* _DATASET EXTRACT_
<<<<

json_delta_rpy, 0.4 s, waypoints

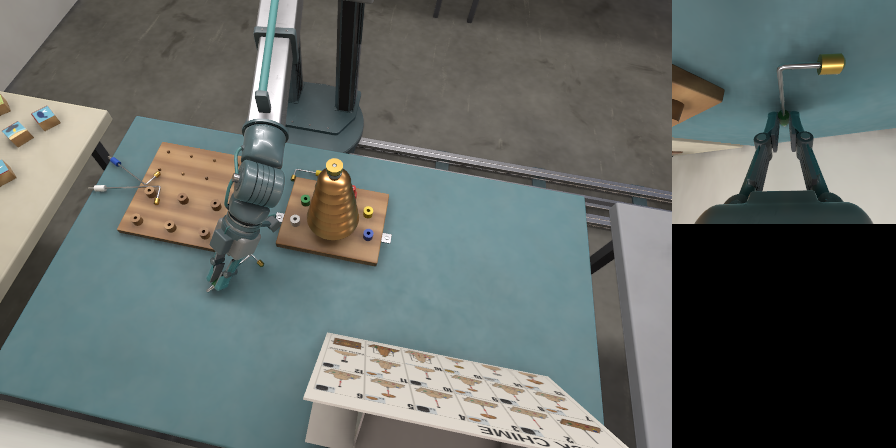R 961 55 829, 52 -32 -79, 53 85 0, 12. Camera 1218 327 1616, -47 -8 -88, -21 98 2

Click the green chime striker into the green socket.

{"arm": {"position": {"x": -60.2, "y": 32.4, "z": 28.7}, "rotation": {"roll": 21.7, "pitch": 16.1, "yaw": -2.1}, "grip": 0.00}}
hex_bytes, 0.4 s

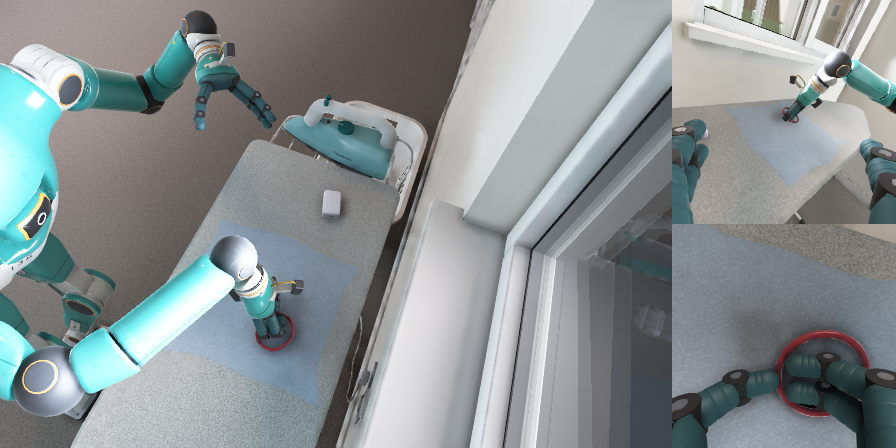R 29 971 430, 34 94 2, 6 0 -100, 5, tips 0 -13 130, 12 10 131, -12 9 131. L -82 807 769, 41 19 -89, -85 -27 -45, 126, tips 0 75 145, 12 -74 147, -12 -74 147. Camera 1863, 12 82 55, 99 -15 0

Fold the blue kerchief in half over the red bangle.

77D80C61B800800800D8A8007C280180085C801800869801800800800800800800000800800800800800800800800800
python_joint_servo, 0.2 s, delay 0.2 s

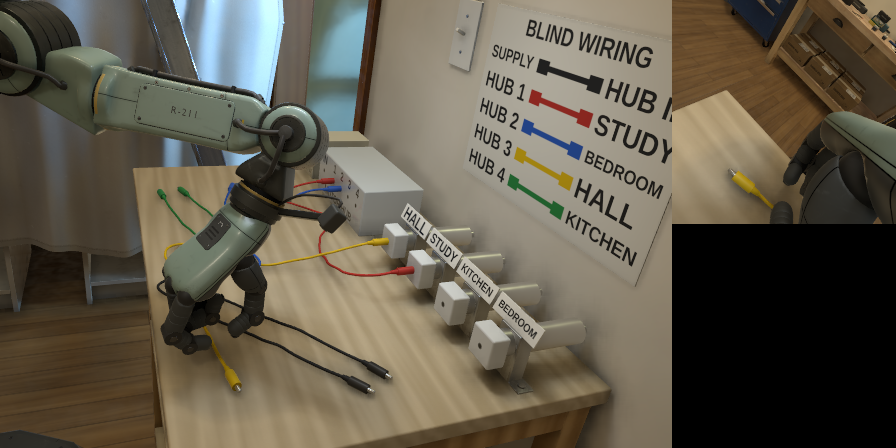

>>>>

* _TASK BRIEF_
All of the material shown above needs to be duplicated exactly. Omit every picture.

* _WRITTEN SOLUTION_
json_delta_rpy, 0.4 s, waypoints

R 961 55 829, 52 -32 -79, 53 85 0, 12. Camera 1218 327 1616, -47 -8 -88, -21 98 2

Click the green chime striker into the green socket.

{"arm": {"position": {"x": -60.2, "y": 32.4, "z": 28.7}, "rotation": {"roll": 21.7, "pitch": 16.1, "yaw": -2.1}, "grip": 0.00}}
hex_bytes, 0.4 s

R 29 971 430, 34 94 2, 6 0 -100, 5, tips 0 -13 130, 12 10 131, -12 9 131. L -82 807 769, 41 19 -89, -85 -27 -45, 126, tips 0 75 145, 12 -74 147, -12 -74 147. Camera 1863, 12 82 55, 99 -15 0

Fold the blue kerchief in half over the red bangle.

77D80C61B800800800D8A8007C280180085C801800869801800800800800800800000800800800800800800800800800
python_joint_servo, 0.2 s, delay 0.2 s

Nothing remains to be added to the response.